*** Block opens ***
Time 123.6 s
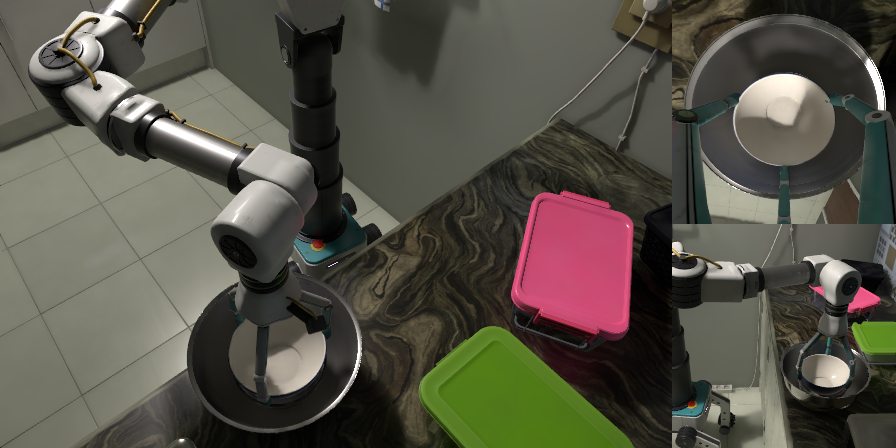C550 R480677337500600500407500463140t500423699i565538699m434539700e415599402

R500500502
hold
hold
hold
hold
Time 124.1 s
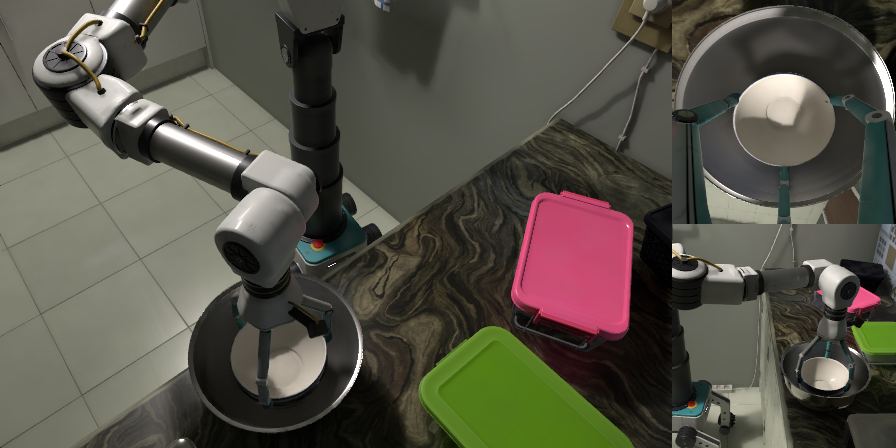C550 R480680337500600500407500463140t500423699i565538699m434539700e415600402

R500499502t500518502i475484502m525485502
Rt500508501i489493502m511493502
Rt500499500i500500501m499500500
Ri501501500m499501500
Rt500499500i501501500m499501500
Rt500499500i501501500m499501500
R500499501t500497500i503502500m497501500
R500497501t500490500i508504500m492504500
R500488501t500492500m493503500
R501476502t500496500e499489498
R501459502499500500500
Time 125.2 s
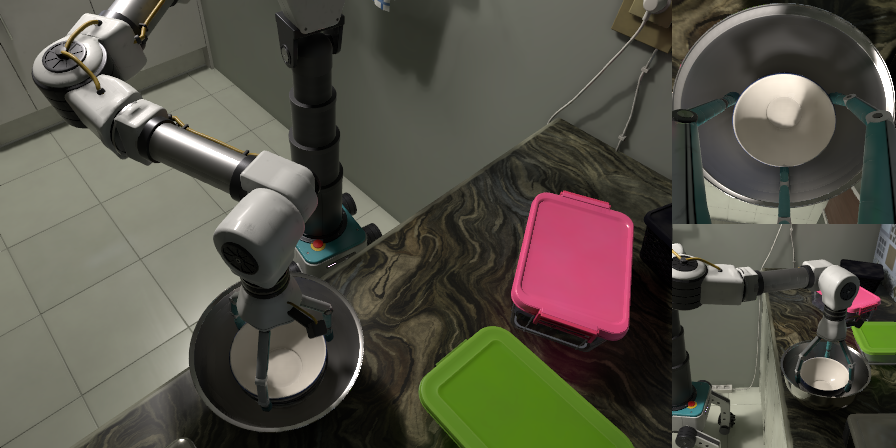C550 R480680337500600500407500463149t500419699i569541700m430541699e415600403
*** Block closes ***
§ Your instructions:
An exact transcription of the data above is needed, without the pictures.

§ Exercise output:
Time 123.6 s
C550 R480677337500600500407500463140t500423699i565538699m434539700e415599402

R500500502
hold
hold
hold
hold
Time 124.1 s
C550 R480680337500600500407500463140t500423699i565538699m434539700e415600402

R500499502t500518502i475484502m525485502
Rt500508501i489493502m511493502
Rt500499500i500500501m499500500
Ri501501500m499501500
Rt500499500i501501500m499501500
Rt500499500i501501500m499501500
R500499501t500497500i503502500m497501500
R500497501t500490500i508504500m492504500
R500488501t500492500m493503500
R501476502t500496500e499489498
R501459502499500500500
Time 125.2 s
C550 R480680337500600500407500463149t500419699i569541700m430541699e415600403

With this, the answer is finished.